LLMs can make grammatically correct but nonsensical claims, like the Golden Gate claim. They can also lie and spread training data errors. They can also mix up sources, including fictional ones, even if they contradict each other.
LLMs aren’t malicious. True and false are meaningless to them, and they have no malice. They’ve learned to associate words or phrases with concepts, even if they’re wrong.

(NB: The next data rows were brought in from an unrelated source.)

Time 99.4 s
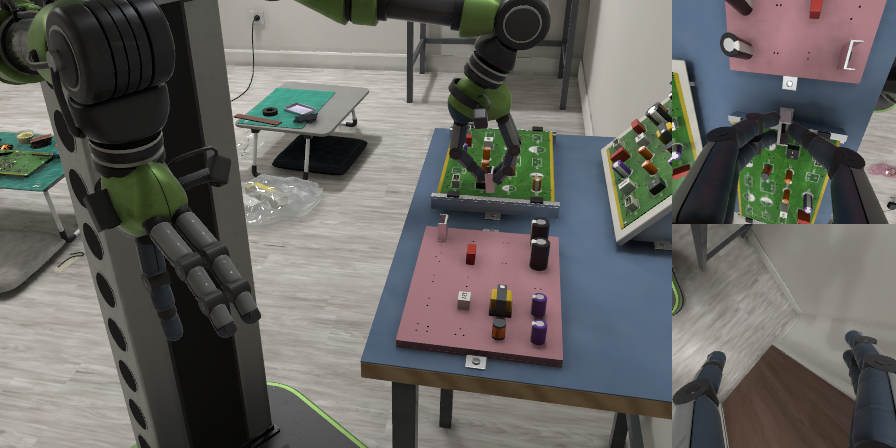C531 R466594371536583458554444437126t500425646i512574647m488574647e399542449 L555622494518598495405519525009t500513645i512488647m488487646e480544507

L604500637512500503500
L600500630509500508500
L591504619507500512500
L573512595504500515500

‘Hallucinations’ are caused by an LLM’s inability to estimate its prediction’s uncertainty, Berns said. “LLMs are trained to always output, even when the input is very different from the training data. A standard LLM cannot determine if it can reliably answer a query or make a prediction.
Solving hallucinations
Does hallucination have a solution? It depends on what you mean by “solved.”
Vu Ha, an Allen Institute for Artificial Intelligence applied researcher and engineer, says LLMs “do and will always hallucinate.” He also thinks LLM training and deployment can reduce hallucinations, but not eliminate them.
“Consider a question answering system,” Ha emailed. “It can be engineered to have high accuracy by curating a high-quality knowledge base of questions and answers and connecting it to an LLM to provide accurate answers via a retrieval-like process.”
Ha showed the difference between an LLM with a “high quality” knowledge base and one with less data curation. He asked, “Who are the Toolformer paper authors?” Microsoft’s LLM-powered Bing Chat and Google’s Bard train Meta’s AI model Toolformer. Bing Chat correctly listed all eight Meta co-authors, while Bard misattributed the paper to Hugging Face and Google researchers.
Any deployed LLM-based system will hallucinate. “The real question is if the benefits outweigh the negative outcomes of hallucination,” Ha said. Thus, if a model is helpful but occasionally misses a date or name, it may be worth the trade-off. “It’s a question of maximizing AI expected utility,” he said.
Reinforcement learning from human feedback had also reduced LLM hallucinations, according to Berns. RLHF, introduced by OpenAI in 2017, involves training an LLM, gathering more data to train a “reward” model, and fine-tuning the LLM with the reward model via reinforcement learning.
RLHF generates text from predefined data prompts using an LLM. Then, human annotators rank LLM outputs by “helpfulness” to train the reward model. The reward model, which can now score any text based on human perception, is used to fine-tune the LLM’s responses.
RLHF trained OpenAI models like GPT-4. Berns warned that even RLHF is imperfect.
“I believe the space of possibilities is too large to fully ‘align’ LLMs with RLHF,” Berns said. RLHF often trains a model to give a ‘I don’t know’ answer to a tricky question, relying on human domain knowledge and hoping the model generalizes it to its own domain knowledge. Often, but finicky.”
Alternative views
If hallucination can’t be treated with today’s LLMs, is that bad? Berns disagrees, actually. He suggests that hallucinating models can act as a “co-creative partner,” producing outputs that may not be entirely factual but have useful threads to pull on. Creative hallucination can produce unexpected results or combinations of ideas.
He said “Hallucinations” are a problem if LLM-generated statements are factually incorrect or violate general human, social, or specific cultural values in situations where a person relies on the LLM as an expert. But in creative or artistic tasks, unexpected outputs can be useful. A human recipient may be surprised by a query response and be pushed into a certain direction of thought, which may lead to a novel idea connection.
Ha claimed that modern LLMs are being held to an unreasonable standard because humans “hallucinate” when we lie. He believes LLMs cause cognitive dissonance because they produce outputs that appear good but contain errors.
“LLMs, like any AI technique, are imperfect and make mistakes,” he said. Since we expect and accept imperfections, we’re OK with AI systems making mistakes. It’s more complicated when LLMs make mistakes.”
The technical details of generative AI models may not be the answer. As far as a “solution” to hallucination, treating model predictions with skepticism seems best.